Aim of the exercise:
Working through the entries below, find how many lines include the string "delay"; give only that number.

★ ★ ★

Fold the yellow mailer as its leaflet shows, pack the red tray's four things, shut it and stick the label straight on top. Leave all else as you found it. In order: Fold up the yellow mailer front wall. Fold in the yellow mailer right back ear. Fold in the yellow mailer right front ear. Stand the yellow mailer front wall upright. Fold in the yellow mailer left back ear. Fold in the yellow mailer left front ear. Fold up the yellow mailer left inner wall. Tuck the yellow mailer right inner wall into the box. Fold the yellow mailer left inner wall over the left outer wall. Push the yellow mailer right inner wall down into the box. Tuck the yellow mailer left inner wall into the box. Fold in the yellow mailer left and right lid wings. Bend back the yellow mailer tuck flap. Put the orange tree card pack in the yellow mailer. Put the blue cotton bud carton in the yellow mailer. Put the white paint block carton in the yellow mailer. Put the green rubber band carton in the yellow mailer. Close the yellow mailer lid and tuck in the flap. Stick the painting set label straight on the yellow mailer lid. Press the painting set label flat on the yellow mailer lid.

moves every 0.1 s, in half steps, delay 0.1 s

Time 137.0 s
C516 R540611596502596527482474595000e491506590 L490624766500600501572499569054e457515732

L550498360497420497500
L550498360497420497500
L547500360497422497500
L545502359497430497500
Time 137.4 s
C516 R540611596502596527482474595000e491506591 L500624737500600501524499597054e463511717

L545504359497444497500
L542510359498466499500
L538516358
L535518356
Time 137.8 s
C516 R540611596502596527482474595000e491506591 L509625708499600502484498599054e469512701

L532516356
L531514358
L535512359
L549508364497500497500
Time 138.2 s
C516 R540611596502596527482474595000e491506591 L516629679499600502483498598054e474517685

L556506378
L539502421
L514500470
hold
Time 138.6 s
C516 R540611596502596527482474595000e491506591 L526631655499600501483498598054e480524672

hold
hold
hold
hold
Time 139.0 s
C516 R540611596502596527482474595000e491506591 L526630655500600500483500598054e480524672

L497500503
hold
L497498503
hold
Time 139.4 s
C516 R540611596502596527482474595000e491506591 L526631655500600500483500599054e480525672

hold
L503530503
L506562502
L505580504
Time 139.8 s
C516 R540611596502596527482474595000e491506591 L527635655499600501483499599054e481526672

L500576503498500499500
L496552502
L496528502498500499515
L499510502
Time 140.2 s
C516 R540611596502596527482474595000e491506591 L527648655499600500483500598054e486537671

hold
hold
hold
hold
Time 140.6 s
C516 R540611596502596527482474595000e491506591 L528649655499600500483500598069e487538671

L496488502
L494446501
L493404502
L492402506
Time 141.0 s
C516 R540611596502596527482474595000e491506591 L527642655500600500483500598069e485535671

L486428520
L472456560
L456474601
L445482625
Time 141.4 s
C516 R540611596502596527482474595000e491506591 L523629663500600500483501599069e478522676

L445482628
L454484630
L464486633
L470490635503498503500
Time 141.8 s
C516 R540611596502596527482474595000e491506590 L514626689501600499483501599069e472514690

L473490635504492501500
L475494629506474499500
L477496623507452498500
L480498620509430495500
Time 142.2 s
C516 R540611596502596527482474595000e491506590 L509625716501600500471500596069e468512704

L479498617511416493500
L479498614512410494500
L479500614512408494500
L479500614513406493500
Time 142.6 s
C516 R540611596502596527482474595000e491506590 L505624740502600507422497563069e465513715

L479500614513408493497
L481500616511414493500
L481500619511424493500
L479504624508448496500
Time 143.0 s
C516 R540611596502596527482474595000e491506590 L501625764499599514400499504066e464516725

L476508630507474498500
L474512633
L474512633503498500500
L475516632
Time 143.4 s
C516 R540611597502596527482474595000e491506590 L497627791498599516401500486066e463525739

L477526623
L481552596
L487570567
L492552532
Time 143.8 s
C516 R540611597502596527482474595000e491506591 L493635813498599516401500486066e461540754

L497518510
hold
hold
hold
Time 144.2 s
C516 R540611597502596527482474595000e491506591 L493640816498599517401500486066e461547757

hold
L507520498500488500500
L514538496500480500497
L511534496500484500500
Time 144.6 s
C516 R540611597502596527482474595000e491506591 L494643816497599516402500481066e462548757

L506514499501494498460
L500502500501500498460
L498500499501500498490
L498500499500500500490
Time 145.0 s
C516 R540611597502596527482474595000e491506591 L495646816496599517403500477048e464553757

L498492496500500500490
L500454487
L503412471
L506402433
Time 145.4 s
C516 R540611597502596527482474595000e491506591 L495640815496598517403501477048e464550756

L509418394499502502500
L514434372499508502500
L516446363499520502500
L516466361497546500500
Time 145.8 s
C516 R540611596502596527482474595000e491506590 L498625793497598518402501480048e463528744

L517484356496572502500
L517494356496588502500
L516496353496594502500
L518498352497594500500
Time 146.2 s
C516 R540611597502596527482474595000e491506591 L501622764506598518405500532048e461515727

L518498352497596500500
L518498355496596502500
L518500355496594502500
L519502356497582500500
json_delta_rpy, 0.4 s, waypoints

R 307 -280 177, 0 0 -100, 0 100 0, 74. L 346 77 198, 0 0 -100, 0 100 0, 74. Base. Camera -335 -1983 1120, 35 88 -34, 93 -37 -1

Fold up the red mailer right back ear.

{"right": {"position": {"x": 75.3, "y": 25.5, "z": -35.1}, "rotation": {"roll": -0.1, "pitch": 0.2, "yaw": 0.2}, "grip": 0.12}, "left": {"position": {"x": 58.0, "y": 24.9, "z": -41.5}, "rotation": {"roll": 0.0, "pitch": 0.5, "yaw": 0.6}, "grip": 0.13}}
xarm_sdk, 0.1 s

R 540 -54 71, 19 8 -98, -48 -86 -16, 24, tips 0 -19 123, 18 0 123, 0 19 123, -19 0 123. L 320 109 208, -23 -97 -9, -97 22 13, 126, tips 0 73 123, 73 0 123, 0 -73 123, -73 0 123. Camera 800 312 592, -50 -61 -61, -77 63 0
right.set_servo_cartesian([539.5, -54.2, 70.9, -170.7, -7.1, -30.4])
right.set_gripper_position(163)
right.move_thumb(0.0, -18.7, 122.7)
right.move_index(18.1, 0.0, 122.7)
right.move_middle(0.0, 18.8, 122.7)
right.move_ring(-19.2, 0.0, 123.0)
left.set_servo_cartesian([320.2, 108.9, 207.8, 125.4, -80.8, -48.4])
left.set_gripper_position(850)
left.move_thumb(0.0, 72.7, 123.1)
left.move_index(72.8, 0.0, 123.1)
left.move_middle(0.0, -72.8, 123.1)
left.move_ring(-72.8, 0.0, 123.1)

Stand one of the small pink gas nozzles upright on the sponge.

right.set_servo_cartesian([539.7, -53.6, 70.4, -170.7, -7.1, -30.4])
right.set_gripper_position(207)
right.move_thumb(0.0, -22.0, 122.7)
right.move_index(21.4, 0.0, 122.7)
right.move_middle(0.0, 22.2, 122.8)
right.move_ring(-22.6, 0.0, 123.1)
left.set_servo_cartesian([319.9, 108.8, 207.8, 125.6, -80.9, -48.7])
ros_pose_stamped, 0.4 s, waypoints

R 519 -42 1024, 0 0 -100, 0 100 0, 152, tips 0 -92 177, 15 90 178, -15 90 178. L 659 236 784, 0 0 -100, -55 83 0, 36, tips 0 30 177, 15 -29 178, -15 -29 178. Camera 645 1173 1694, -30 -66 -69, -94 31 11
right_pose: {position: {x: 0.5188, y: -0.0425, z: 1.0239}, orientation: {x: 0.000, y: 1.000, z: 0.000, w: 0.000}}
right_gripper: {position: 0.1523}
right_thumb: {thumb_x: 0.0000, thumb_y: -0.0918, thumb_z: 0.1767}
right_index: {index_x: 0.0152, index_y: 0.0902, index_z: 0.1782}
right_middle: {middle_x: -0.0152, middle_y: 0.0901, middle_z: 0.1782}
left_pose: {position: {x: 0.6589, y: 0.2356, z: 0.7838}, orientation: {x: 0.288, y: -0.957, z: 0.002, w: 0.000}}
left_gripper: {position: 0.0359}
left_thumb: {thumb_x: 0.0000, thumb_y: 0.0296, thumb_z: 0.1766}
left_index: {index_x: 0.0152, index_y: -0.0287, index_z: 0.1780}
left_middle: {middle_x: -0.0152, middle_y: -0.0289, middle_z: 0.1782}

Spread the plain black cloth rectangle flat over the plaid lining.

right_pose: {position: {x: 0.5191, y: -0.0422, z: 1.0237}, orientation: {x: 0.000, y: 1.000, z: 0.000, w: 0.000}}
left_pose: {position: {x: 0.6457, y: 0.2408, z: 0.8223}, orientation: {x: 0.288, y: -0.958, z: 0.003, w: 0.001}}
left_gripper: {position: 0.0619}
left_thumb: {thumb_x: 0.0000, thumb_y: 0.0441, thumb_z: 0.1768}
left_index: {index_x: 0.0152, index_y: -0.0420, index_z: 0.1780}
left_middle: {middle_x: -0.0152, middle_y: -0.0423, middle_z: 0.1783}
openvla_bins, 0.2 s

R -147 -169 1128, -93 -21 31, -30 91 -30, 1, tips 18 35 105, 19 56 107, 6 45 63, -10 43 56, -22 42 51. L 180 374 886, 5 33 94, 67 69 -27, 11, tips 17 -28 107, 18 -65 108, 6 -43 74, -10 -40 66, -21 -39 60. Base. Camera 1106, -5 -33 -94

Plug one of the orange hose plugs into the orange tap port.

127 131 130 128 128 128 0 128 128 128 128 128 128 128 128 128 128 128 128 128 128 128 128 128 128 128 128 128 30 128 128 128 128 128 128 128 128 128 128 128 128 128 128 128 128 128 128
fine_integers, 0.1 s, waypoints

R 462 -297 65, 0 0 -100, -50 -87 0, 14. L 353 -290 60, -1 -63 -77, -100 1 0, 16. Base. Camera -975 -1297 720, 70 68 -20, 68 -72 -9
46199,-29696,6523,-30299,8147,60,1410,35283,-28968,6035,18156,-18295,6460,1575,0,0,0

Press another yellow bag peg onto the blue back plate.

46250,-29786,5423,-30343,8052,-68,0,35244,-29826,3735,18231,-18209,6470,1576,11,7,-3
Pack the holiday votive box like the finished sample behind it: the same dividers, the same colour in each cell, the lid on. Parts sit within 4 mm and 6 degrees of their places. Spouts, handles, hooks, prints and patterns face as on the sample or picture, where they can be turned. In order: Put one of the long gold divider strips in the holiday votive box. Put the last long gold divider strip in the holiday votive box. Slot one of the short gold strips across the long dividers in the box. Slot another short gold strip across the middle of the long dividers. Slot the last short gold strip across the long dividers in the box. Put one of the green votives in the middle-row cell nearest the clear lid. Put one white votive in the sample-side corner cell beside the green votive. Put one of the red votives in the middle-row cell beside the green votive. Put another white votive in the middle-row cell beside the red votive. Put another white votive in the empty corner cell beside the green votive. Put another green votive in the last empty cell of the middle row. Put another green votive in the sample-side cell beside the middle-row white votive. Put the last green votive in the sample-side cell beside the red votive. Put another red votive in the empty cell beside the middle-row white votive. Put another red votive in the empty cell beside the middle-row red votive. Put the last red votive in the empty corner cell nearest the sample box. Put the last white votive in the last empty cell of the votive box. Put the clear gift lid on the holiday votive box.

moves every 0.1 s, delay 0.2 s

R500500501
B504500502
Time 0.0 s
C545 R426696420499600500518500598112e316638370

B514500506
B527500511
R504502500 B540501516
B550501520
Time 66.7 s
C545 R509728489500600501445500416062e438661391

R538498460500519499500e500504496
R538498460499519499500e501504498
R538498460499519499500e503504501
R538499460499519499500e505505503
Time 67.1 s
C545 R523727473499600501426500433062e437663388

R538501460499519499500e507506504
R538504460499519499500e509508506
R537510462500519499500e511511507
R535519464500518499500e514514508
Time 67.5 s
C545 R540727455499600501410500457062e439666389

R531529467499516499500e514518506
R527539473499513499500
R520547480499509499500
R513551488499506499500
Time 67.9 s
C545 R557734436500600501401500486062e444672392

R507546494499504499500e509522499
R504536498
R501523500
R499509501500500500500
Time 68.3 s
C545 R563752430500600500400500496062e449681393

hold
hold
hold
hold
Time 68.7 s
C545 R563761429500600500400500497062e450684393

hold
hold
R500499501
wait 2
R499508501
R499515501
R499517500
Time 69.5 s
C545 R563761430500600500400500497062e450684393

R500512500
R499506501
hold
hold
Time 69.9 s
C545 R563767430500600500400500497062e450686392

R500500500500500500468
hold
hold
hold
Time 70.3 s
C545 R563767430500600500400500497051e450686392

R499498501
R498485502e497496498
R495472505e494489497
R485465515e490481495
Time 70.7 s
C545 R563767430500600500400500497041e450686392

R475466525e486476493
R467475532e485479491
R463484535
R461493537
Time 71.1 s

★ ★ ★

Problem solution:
2